On the 25 th of July 2018, the Court delivered a ruling that risks stifling research on CRISPR in the EU and the progress it promises in the foreseeable future. However, such a ruling is not unique, rather it is a key characteristic of the Court’s modus operandi. The ECJ has a far wider jurisdiction compared to most other European constitutional courts. Its judgements not only influence the treaties that form the EU’s constitution, but also a significant number of technical policy areas. Thus, it can influence issues commonly addressed through national politics such as workers’ rights, product standards, or features of higher education systems. The Court’s ruling clarifies and updates existing legislation. In the CRISPR case the Court was asked to examine whether rape flowers genetically engineered to resist certain types of pesticide were safe and if new technologies was tested enough to qualify as a technique with commercial applications. The Court ruled that CRISPR, as it is developed after the date that legislation on GMOs was adopted is untested and its safety unproven. This blocks any use of CRISPR for commercial purposes within the EU.

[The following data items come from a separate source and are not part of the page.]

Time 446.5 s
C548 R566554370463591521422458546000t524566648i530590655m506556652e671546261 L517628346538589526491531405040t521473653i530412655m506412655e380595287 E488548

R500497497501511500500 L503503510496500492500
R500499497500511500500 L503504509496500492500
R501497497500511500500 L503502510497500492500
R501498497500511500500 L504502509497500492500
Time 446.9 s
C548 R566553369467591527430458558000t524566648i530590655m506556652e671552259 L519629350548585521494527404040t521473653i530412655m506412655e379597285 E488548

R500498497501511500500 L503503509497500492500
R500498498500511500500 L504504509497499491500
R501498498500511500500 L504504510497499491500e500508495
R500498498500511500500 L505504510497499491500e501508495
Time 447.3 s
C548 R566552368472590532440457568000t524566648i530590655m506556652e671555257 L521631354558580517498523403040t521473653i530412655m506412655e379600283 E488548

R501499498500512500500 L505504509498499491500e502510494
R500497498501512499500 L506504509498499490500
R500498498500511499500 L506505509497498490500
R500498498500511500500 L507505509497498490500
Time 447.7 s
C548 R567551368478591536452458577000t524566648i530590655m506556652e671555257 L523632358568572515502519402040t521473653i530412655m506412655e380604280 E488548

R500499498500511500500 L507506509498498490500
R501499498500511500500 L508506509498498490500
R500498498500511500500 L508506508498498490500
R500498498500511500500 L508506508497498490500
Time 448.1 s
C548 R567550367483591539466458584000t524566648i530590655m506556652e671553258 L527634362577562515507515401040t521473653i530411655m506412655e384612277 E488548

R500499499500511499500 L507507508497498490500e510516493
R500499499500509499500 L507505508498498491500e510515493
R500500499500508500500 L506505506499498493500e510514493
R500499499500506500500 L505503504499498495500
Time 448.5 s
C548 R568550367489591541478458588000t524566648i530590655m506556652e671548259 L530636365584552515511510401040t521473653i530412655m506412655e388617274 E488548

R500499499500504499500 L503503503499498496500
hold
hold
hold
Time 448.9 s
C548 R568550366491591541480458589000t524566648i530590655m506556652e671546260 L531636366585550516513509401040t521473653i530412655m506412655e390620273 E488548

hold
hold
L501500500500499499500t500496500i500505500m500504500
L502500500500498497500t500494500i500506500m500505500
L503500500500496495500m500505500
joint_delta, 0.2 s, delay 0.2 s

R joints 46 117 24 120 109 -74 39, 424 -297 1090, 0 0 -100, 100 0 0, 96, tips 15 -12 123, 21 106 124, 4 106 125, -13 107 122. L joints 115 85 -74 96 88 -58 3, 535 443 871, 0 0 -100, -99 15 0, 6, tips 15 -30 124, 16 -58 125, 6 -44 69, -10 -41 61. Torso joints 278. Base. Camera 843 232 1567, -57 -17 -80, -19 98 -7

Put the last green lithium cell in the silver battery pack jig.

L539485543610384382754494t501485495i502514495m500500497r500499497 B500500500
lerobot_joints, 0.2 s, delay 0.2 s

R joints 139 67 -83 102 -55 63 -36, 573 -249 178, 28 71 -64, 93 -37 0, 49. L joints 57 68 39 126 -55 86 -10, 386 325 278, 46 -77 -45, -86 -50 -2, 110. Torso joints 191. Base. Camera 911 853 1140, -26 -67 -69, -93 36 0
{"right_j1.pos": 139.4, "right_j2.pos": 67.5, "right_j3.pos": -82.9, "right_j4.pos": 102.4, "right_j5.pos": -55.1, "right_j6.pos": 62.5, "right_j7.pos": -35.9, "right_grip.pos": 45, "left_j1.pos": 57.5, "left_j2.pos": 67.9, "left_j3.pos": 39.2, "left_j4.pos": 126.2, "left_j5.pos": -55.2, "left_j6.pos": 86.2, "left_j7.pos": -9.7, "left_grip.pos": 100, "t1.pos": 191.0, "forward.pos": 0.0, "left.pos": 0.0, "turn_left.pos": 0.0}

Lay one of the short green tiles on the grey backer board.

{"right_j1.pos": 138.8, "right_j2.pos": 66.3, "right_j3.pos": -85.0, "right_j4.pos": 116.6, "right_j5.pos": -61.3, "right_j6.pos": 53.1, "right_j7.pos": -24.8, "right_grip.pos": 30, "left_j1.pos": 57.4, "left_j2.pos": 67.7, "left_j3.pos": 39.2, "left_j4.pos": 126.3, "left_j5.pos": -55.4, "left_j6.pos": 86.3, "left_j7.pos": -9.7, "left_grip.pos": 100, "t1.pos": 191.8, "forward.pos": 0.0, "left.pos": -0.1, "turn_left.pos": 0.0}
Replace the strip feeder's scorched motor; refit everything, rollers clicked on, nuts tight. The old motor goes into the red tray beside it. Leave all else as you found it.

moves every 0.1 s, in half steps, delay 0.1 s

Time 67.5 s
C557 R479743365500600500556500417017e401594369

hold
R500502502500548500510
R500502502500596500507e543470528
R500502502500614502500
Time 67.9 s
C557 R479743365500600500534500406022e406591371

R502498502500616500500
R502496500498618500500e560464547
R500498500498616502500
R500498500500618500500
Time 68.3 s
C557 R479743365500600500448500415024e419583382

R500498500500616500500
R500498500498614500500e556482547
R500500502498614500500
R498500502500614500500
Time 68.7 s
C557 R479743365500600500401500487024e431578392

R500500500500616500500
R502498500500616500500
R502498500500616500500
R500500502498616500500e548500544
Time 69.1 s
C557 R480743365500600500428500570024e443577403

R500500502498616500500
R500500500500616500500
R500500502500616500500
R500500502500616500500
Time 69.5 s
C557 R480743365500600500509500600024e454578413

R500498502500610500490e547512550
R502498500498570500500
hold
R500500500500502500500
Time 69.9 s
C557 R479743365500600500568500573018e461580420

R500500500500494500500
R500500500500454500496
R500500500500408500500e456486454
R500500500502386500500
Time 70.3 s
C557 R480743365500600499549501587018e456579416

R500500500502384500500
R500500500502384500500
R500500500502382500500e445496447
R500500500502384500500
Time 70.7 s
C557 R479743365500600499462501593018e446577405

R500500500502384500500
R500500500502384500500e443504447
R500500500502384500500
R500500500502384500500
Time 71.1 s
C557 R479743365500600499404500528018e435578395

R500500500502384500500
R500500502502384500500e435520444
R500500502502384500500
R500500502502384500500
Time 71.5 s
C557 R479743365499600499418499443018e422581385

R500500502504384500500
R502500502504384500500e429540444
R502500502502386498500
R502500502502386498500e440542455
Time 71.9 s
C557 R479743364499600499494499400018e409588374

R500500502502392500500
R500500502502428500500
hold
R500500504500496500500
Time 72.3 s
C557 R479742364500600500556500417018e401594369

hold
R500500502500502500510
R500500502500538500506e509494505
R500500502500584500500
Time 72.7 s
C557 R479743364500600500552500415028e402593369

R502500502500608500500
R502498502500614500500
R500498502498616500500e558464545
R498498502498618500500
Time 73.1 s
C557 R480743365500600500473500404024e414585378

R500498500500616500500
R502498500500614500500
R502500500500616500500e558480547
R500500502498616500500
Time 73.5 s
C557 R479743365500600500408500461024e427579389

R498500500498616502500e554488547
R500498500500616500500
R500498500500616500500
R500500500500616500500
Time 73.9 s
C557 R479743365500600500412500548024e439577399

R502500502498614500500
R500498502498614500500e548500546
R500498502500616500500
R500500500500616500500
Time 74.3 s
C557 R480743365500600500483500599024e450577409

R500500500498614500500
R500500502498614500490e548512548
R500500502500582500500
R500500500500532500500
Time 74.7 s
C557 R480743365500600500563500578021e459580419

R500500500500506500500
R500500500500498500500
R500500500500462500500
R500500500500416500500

The ruling on CRISPR is a wet blanket on the research community and risks diverting funding and putting the EU on the back foot in genetic engineering. Far worse the judgement reinforces existing inequalities; research on edited crops is dominated by a few large multinational corporations that prioritise changes tailored to their products. In light of the commercial situation the judgement is all the more unfortunate, since CRISPR is a cheap and accessible and the EU is particularly well suited to deal with markets that show oligopolic charateristics. Because of the Union’s strict competition law, focus on research, and regulatory capacity it might vitalise a sector dominated by a few very large actors. But to assure that outcome politicisation and participation from the citizenry is needed.

Genetic engineering is undoubtedly a technical topic where the benefits might seem small for the average citizen – the kind of topic that should be left to policymakers. But educated input from EU citizens in the dialogue between policymakers and interest groups is necessary to provide the impetus and legitimacy needed to overturn the judgement and revitalise the EU’s policy on gene editing in the foreseeable future. One concrete alternative is to launch a citizen’s initiative to bring CRISPR onto the agenda of the Commission, who can draft legislation overturning the judgement. The risks and rewards of CRISPR’s commercial applications must be discussed, by policymakers, scientists and citizens together, not dismissed by the Court of Justice. If we as citizens manage to foster a debate which is nuanced and evidence based, politicians both in Brussels and national capitals may have a democratically anchored mandate for a policy which acknowledges the potential of genetic engineering and capitalises on the EU’s regulatory strength. Such a scenario entails twin victories, for science and technological progress and for the development of the EU as a democratic polity where the citizen has a voice.

Robin Rönneke Belfrage is a master student in political science with a focus on European questions and the EU, especially law and citizenship issues, and often combined with a penchant for taking a holistic or inter-disciplinary perspective. When not found at a café he spends his time outdoors, either hiking, skiing or kayaking.